1. Define a base API for part (1).  Is it handled by a single class with 
instance methods for converting in each direction, or by 
two separate classes?
    What about formats that are one direction only? (eg. You might want to 
parse HTTP form data, but you're unlikely to want to render it.)
    Are formats that are not fully reversible an issue? (eg. Some formats 
[eg csv?] might not have native representations of all the python 
datatypes, and only have string representations.)
    Exactly what subset of types do we consider 'native'  - should it be 
strictly python native datatypes, or would we use the set of types covered 
by 'django.utils.encoding.is_protected_type'?
2. Define a base API for the components of part (2) that doesn't include 
the implementation or related specifically to Django models/querysets.
    Are the serialization and deserialization handled by the same class? 
 What about serializations that aren't reversible?  [eg only include a 
subset of information]
3. Consider given your general API what interface you'd need for a 
serializer that worked with arbitrary python objects.
4. Given the API for an arbitrary object serializer what else do you need 
to provide in the API to deal with querysets/model instances specifically? 
5. Are object fields handled with a subclass of the Serializer class, or do 
they need a different API?  If they're a subclass what extra information do 
they need?
6. When looking at deserialization is it worth considering mirroring any 
aspects of the form APIs?  How do you treat deserialization errors?
7. Is the deserializer creating saved or unsaved model instances?  How do 
you handle saving the instances, and how do you deal with deserializing 
data where some parts of the object might be implicit?  (Eg deserializing 
data from an API request, where the pk of the model is given in the URL of 
the request?)

If you break it right down like that I think it'd help make sure you get 
the fundamentals right.
I'd expect to see some base classes without implementation, and 
serialization of Django objects tackled purely as a subset of the general 
case.

Some things I was slightly confused by in your proposal as it stands...
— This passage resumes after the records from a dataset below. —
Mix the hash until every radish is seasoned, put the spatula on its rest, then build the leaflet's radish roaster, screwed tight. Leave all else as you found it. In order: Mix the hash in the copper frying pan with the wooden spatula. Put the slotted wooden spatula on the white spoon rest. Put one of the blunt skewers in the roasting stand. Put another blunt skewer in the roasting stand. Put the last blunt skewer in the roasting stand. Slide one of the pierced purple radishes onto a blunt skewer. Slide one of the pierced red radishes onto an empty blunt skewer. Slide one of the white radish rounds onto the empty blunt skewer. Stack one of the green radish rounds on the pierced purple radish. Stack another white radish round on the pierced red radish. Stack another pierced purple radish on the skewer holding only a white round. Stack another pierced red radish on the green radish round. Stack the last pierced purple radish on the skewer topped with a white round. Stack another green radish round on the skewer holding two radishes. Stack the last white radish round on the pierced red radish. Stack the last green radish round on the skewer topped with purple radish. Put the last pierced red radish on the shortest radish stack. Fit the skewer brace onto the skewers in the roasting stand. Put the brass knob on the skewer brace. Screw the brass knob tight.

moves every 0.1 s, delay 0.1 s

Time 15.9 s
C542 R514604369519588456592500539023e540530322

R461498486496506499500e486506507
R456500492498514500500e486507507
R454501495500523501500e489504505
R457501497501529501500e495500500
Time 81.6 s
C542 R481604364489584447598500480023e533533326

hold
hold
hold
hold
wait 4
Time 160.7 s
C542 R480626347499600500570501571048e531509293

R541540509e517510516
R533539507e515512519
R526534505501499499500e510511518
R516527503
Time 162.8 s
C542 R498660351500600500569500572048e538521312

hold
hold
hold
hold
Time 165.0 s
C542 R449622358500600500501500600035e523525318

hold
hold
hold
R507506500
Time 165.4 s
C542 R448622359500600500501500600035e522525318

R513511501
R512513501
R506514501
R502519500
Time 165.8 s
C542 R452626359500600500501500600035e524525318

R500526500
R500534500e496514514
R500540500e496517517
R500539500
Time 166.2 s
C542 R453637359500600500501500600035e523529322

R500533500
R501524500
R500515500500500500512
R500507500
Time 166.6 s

* JSONSerializer subclassing Serializer. (and XMLSerializer subclassing 
JSONSerializer.)
  I'd have thought that if you're using a two phase approach you'd keep the 
complex<->native and native<->data stream APIs totally decoupled.
  JSON serialization doesn't itself have anything to do with how you choose 
to structure the serialization of a complex object, so why should it 
subclass the implementation of that part?
* "dehydrate__value__", "hydrate__value__" - what's with the double 
underscore naming?
* I don't get the '@attribute' decorator.  I think it'd be simpler to just 
have 'fields', 'include', 'exclude'.  If fields is None then use the 
'default set of fields' + 'include' - 'exclude'.  If fields is not None, 
use that and ignore include/exclude.
* I wouldn't consider special casing for XML serialization in the 
complex<->native stage.  Sure, yeah, make sure there's an XML 
implementation that can handle the current Django XML serialization 
structure, but anything more than that and you're likely to end up muddying 
the API for a special case of data format.
* 'relation_reserialize' - Why is that needed?
* 'object_name' - It's not obvious to me if that's necessary or not.
* "In what field of serialized input is stored model class name" - What 
about when the class name isn't stored in the serialization data?
* "dehydrate__xxx redefining serialization for type xxx."  I'm not 
convinced about that - it's not very pythonic to rely on type hierarchy in 
preference to duck typing.

Schedule...

I think you're underestimating the importance / time required for 
documentation, regression tests, and merging a new serialization API into 
the existing codebase with backwards compatibility.
I wouldn't be at all surprised to see those tasks taking just as long or 
longer than any new code writing.  (And the second half of your schedule 
looks like all the hardest bits to me)
Personally if I was going to tackle this task I'd strongly consider 
working documentation first - it's getting the API design of the 
(de)serialization right that is the difficult part, not the implementation.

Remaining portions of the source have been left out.